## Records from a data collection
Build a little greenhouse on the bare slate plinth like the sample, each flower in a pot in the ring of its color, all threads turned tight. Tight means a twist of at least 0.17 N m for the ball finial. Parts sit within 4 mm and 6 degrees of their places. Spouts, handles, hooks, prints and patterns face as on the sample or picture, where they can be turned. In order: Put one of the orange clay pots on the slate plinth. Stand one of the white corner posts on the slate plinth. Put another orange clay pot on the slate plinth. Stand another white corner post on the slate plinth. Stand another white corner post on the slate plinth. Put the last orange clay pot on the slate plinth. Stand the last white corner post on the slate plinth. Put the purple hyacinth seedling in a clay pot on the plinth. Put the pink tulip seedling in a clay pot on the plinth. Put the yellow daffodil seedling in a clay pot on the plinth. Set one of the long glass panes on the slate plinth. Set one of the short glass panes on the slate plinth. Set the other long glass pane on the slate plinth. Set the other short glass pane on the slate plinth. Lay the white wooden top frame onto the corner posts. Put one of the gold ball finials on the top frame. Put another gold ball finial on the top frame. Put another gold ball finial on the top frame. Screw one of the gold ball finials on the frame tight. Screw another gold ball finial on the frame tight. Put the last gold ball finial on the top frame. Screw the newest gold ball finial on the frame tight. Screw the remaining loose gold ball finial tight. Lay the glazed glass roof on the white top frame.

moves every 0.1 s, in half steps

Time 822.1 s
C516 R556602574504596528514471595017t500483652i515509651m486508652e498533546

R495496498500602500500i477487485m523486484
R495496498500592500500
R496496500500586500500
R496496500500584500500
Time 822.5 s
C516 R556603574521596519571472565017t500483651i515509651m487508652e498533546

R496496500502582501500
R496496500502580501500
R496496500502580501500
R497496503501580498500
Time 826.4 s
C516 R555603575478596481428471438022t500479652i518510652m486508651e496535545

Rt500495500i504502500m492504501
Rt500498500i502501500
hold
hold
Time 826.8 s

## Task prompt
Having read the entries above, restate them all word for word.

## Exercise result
Build a little greenhouse on the bare slate plinth like the sample, each flower in a pot in the ring of its color, all threads turned tight. Tight means a twist of at least 0.17 N m for the ball finial. Parts sit within 4 mm and 6 degrees of their places. Spouts, handles, hooks, prints and patterns face as on the sample or picture, where they can be turned. In order: Put one of the orange clay pots on the slate plinth. Stand one of the white corner posts on the slate plinth. Put another orange clay pot on the slate plinth. Stand another white corner post on the slate plinth. Stand another white corner post on the slate plinth. Put the last orange clay pot on the slate plinth. Stand the last white corner post on the slate plinth. Put the purple hyacinth seedling in a clay pot on the plinth. Put the pink tulip seedling in a clay pot on the plinth. Put the yellow daffodil seedling in a clay pot on the plinth. Set one of the long glass panes on the slate plinth. Set one of the short glass panes on the slate plinth. Set the other long glass pane on the slate plinth. Set the other short glass pane on the slate plinth. Lay the white wooden top frame onto the corner posts. Put one of the gold ball finials on the top frame. Put another gold ball finial on the top frame. Put another gold ball finial on the top frame. Screw one of the gold ball finials on the frame tight. Screw another gold ball finial on the frame tight. Put the last gold ball finial on the top frame. Screw the newest gold ball finial on the frame tight. Screw the remaining loose gold ball finial tight. Lay the glazed glass roof on the white top frame.

moves every 0.1 s, in half steps

Time 822.1 s
C516 R556602574504596528514471595017t500483652i515509651m486508652e498533546

R495496498500602500500i477487485m523486484
R495496498500592500500
R496496500500586500500
R496496500500584500500
Time 822.5 s
C516 R556603574521596519571472565017t500483651i515509651m487508652e498533546

R496496500502582501500
R496496500502580501500
R496496500502580501500
R497496503501580498500
Time 826.4 s
C516 R555603575478596481428471438022t500479652i518510652m486508651e496535545

Rt500495500i504502500m492504501
Rt500498500i502501500
hold
hold
Time 826.8 s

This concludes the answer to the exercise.